Today's Story Line
The deadly quake in western India has rightly galvanized the nation. But like the Ganges itself, Hindu pilgrims continue to flow to Allahabad. The once-in-every-12 year-festival, Kumbh Mela, is considered the largest religious gathering on the planet (page 8).
David Clark Scott World editor
REPORTERS ON THE JOB..
BORDER CROSSINGS: Reporter Lucian Kim says that a new Swiss passport and his travels through remote, impoverished countries have increased his personal awareness of people's unstoppable desire to seek out a better life, whatever the price. The ease in crossing borders that his passport affords has made Lucian reflective of the global mobility that the West prizes - but tries to limit when it comes to citizens of poorer nations. For example, during a reporting trip in Afghanistan, Lucian met many young men who bombarded him with questions about life in the US. All of them voiced their wish to visit, study, or work in "the West" - even if that just meant Moscow.

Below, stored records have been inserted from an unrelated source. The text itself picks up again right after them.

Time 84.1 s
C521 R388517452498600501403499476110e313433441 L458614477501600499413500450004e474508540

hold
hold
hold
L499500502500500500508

ITALY'S INDICTMENT: The pilots of a US jet that sliced a ski gondola's cables in 1998, killing 20 people, acted as "criminals," and the US chain of command and control was co-responsible, an Italian parliamentary commission said yesterday. The Associated Press reports that the 25-member commission investigated the cause of the accident on Mt. Cermis, in northern Italy, for a year. Both Italian and American investigators had found before that the EA-6B Prowler jet was flying too low and too fast when it hit the cable.
A US military jury acquitted the pilot, Capt. Richard J. Ashby, of manslaughter. He was later sentenced to six months in prison and was dismissed from the Marines for helping to destroy a videotape of the flight. The jet's navigator, Capt. Joseph Schweitzer, was also dismissed from the Marines over the videotape.